The Ogba people are ruled by the Eze Ogba of Ogba land, Barr. Nwachukwu Nnam Obi III.

==Nchaka festival==
NchakaEgwu Ogba is an annual cultural festival celebrated within November or December to mark harvest season to thank God (Chukwuabiama) and other divinities for giving them fertile soil and good harvest.

It is symbolized with Yam rituals. The festival begins with a royal proclamation made by the Eze (king) at the traditional market square known as Ahiankwo. The proclamation is marked with a royal feat when the Eze of Ogba Land entertains clan heads traditional title holders and other elites. The festival last for five days. Yam is the main food throughout the festival period. The festíval features sanitation and purification exercises involving painting and decoration of houses, clearing of shrines, bush paths, leading to farms, streams, sacred grounds, and market square. The festival features processions, courtesy visits and wrestling competitions. The climax of events is displayed by Nchaka dance and magical displays.
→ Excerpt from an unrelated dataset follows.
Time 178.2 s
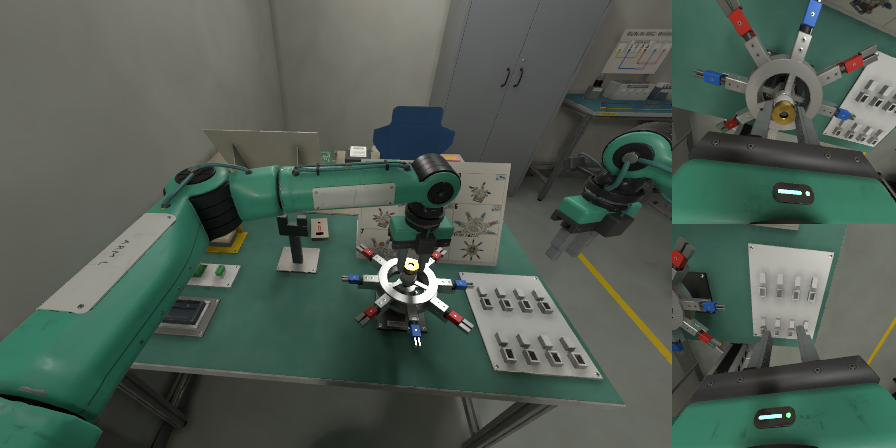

There are two categories of Nchaka masquerade, namely Nchaka-ki Iyenwa (the female) and Nchaka ki-ikenwa (the male).

The festival offers an opportunity for all communities in the kingdom to come together also to interact with their neighbors. Ogbas particularly those in Diaspora seize the opportunity to return home, some with their foreign friend.

On the occasion of 2010 Nchaka festival, the reigning Monarch, The King. Chukwumela Nnam Obi II (0ON,JP) observed that:

"The objectives of any cultural policy for the country (Nigeria) should aim at ensuring the continuity of traditional skills. Sports, and cultural festivals and their progressive adaption to serve modern needs and establish a disciplined, moral and enterprising society".